ABA Therapy: What Parents Need to Know Before Saying Yes

Applied Behavior Analysis is the most commonly recommended autism therapy — and the most contested. Here is what the research says, what autistic adults say, and what questions every parent should ask.

ABA — Applied Behavior Analysis — is the most-covered intervention in autism research and the most debated in the autistic community. Before your child starts any program, you need to understand both sides.

The research says: ABA can build communication skills, daily living skills, and reduce behaviors that cause harm. Some studies show significant gains.

Autistic adults say: Early intensive ABA, particularly programs focused on eliminating autistic behaviors (stimming, nonverbal communication), has caused lasting harm for many. The goal of making children appear neurotypical is not the same as helping them thrive.

What to ask any ABA provider:

- Is the goal to reduce autistic traits, or to build the child's own skills and independence?
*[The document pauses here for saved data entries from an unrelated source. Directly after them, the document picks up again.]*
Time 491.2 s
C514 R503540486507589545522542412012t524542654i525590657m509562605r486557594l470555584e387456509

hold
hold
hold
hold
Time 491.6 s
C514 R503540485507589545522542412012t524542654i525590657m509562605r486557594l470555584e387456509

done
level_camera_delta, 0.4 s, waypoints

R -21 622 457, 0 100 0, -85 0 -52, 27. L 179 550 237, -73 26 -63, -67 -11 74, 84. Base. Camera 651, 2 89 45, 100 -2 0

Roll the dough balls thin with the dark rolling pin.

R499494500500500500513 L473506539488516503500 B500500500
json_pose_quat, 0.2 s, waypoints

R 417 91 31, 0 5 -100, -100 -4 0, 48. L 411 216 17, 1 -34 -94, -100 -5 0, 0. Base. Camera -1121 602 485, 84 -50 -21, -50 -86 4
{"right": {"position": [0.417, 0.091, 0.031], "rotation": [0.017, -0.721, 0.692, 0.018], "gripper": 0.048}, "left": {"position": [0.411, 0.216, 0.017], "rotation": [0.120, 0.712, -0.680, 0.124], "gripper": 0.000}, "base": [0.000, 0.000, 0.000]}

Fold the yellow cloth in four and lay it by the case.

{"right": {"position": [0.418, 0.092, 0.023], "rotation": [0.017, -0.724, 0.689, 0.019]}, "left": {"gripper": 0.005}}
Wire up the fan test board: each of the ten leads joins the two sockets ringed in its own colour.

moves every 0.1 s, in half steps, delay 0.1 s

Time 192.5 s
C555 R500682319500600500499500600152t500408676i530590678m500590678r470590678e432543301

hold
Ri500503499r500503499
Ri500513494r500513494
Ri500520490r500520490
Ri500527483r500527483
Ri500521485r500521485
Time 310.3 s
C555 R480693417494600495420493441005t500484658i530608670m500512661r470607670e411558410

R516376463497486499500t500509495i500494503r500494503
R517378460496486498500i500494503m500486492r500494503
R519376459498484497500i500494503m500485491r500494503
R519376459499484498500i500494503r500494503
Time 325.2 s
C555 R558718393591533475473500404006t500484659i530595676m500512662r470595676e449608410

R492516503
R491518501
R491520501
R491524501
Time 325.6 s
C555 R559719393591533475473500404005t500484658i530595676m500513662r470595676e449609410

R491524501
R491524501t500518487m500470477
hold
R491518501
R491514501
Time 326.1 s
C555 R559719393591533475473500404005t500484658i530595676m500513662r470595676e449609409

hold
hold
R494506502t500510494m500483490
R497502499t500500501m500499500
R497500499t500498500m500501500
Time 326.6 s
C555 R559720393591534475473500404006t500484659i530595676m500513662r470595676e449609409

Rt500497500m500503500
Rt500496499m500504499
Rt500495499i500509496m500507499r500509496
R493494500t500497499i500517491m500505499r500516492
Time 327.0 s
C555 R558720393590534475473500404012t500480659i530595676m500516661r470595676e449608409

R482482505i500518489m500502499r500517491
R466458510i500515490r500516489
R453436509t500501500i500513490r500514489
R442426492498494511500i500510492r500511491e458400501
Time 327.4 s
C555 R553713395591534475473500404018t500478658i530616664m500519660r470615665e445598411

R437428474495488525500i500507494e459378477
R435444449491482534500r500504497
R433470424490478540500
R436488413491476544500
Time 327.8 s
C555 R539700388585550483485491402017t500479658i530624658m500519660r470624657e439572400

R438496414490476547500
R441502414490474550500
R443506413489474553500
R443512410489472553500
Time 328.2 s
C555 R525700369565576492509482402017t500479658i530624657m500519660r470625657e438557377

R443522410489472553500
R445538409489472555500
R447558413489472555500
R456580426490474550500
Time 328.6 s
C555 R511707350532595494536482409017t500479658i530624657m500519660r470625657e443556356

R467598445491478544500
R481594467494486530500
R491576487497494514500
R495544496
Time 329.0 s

- Are natural environment teaching methods used, or primarily discrete trial training?

- How does the program respond when a child is distressed?

- Do you hire autistic staff or consultants?

The honest answer: ABA is a broad category. Some programs are deeply child-led and affirming. Others are not. Parent advocacy — knowing your rights, asking hard questions, and trusting your child — is the filter that matters most.